The solver iterates on the cell's time step until it accumulates five minutes, following which vertical
exchanges between the model layers takes place. This sequence of solver iterations followed by vertical
exchange repeats until the half-hour horizontal advection time is reached. Then, following a fresh infusion
of transported trace gas chemicals, the whole algorithm is repeated over the scenario's time period. Figures
that appear later in this paper show evidence of the five-minute and half-hour timings.
Implementation
For the TCM implementation, the 3-dimensional array containing the concentration field is
decomposed in spatial dimensions, i.e. row and column. Decomposition and distribution of data can be
accomplished using block, cyclic block, or cyclic schemes along row and column dimensions. The
distribution scheme is selected to minimize the combination of computation and communication time, that
is, to minimize total execution time. The selection depends on the number of processors to be used, their
logical configuration, and interprocessor communication patterns, as described in a study of data
distribution on parallel machines [7], When the data are passed into the gas-phase chemistry solver, the 3-
D sub-domain in each processor is collected into a one-dimensional array. Because of this data structure
dimension reduction, the method of decomposition in other parts of the model is transparent to the user
and to the gas-phase chemistry code.
The main calling routine invokes first the horizontal transport, followed by the chemistry/vertical-
exchange routines. By using a technique called "shared-to-private coercion", it ensures data locality of the
concentration field on each processor. That is, although routines are called in parallel on the set of
processors, each processor references, through its argument list, only its portion of the data for
processing.
With this decomposition, the chemistry and other processes are assigned one or more sub-domains
in which to work, and each sub-domain belongs to a separate processor. Thus an important focus is the
optimization of the chemistry on individual DEC Alpha microprocessors within the T3D system.
INDIVIDUAL PROCESSOR OPTIMIZATION
When designing algorithms for a parallel processor system, or when porting scientific applications
to such a system, it is desirable to identify independent parts of a problem for assignment to independent
processors. The performance of these independent chunks of work on a single processor is then a key
issue in total system performance. This section describes two optimization techniques that apply to
individual processors and gives experimental results on the impact of the techniques. We further report
significant performance improvement for these techniques combined with additional optimization strategies
for the QSSA chemistry solver.
Cache Collision Avoidance
As the fastest level in the memory hierarchy of a shared memory multiprocessor, the cache memory
connected to an individual processor has an important impact on performance. Caches hold copies of small
groups of words from DRAM, or main, memory in a system. In the T3D, the cache associated with each
processor has 256 direct-mapped lines of four words. Line i of main memory maps only to cache memory
line i mod 256. When an application attempts to access memory locations which are apart by multiples of
256 lines in the address space, collisions on use of the cache occur and cause time consuming cache
misses and updates. Cache misses can result in a serious time penalty for a memory access.

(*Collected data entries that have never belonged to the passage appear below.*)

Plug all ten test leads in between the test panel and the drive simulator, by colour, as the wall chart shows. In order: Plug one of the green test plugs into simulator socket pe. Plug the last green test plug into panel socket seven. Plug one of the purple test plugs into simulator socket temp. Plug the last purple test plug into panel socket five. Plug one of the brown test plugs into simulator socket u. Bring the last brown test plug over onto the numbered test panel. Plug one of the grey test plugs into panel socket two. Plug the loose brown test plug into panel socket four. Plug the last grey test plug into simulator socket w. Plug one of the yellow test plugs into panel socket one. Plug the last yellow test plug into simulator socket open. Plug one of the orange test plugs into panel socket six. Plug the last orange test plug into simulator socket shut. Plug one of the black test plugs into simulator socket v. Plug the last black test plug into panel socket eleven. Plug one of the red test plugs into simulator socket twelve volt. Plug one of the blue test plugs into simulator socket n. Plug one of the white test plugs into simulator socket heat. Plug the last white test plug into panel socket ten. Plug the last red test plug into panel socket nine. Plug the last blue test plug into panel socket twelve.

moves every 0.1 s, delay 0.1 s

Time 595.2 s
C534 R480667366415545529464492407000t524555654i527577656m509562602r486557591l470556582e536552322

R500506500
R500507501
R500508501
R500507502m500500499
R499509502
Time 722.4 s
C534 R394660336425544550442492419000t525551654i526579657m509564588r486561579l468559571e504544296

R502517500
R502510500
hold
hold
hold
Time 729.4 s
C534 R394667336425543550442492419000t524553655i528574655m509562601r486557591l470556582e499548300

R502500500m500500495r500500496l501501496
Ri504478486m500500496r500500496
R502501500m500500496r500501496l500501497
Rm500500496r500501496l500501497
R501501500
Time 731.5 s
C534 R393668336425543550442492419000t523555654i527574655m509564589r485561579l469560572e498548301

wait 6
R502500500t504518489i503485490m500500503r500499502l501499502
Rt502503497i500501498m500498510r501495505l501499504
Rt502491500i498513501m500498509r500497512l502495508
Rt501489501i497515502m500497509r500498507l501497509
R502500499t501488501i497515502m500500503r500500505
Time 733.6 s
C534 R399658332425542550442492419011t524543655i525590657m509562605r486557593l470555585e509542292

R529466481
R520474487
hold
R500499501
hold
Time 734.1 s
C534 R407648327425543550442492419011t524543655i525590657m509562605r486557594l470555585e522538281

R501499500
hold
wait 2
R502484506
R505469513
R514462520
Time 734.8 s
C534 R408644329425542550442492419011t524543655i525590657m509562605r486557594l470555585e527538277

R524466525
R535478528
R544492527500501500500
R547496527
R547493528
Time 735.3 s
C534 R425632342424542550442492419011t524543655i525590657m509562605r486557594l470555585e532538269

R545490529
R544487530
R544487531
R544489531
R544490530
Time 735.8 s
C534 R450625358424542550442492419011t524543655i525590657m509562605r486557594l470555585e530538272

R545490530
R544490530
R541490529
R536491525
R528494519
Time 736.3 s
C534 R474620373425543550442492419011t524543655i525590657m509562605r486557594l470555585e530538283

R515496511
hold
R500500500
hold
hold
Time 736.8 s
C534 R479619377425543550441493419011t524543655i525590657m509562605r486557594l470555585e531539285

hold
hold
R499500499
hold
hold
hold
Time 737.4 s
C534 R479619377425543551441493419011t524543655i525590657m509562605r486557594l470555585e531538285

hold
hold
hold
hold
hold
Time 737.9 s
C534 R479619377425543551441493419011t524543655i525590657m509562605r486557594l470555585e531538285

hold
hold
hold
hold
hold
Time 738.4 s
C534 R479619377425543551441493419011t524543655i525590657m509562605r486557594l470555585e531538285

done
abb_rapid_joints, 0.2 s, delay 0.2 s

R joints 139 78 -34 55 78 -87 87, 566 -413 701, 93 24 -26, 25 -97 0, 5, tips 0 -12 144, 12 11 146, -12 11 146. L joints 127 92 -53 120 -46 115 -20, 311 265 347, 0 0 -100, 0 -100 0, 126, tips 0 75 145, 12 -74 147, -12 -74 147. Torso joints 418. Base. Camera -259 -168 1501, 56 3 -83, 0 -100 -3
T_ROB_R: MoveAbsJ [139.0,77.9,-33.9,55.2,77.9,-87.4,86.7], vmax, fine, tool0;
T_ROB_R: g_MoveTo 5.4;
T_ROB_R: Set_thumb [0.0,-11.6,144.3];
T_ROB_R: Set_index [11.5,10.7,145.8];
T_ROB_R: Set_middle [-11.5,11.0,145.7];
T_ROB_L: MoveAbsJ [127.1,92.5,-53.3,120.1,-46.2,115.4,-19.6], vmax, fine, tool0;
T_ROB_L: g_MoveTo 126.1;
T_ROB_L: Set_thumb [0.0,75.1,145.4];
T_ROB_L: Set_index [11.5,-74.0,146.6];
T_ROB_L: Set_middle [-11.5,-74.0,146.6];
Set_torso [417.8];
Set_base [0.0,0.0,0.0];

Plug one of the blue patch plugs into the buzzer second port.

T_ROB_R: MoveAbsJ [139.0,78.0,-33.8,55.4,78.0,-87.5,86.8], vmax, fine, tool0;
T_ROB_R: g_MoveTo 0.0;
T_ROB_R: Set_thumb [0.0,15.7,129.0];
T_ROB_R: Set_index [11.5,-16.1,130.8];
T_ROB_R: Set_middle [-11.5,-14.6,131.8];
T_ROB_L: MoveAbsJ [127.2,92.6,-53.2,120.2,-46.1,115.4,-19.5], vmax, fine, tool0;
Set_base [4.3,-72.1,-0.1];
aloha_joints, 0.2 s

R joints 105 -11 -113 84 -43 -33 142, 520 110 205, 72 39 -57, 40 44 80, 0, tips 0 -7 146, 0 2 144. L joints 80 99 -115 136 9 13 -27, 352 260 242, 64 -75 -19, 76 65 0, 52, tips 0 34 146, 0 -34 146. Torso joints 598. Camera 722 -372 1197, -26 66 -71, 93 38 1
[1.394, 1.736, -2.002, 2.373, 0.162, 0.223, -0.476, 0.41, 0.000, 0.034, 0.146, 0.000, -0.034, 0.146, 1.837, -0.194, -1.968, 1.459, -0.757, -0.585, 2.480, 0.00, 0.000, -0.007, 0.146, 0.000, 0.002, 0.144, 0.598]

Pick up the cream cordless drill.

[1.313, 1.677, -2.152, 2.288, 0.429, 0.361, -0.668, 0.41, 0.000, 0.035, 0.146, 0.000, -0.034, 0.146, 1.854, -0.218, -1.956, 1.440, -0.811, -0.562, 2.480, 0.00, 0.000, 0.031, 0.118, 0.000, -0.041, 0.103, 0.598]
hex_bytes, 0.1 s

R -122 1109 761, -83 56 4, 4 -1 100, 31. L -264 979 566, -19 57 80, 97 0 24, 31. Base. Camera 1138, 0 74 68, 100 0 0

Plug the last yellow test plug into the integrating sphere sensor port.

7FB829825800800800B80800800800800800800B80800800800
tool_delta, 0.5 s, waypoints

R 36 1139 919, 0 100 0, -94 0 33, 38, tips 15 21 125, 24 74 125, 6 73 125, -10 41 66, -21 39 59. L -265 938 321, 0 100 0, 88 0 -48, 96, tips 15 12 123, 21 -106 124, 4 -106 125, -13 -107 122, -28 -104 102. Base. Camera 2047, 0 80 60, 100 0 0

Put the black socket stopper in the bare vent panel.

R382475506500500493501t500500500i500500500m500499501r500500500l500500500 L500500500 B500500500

Here we describe a scheme that uses data offsets to produce a favorable mapping between main
memory and the cache when there are arrays of consecutively accessed data. This situation occurs
frequently, as in the chemistry solver that motivated this research. The scheme improves single processor
performance in a parallel processing system. In addition, the scheme allows applications to be
programmed to run on various numbers of processors without recompiling.

-------
A formal description of the scheme for one-dimensional data arrays is given, followed by a
procedure for determining the offset and an example. Some notation is required. Let each processor in the
parallel system contain a direct-mapped cache of total size c words, with w words per line. The number of
lines is c/w. Let the number of processors to be used for a given execution be any number from the set
{nJt n2, np}. Let v represent the number of one-dimensional data arrays declared in the application and
let S represent the number of elements of each of the v arrays. If the application arrays are distributed over
the set of processors as local arrays, then s(nt), n, e {np n2,..., np), represents the size of the local arrays.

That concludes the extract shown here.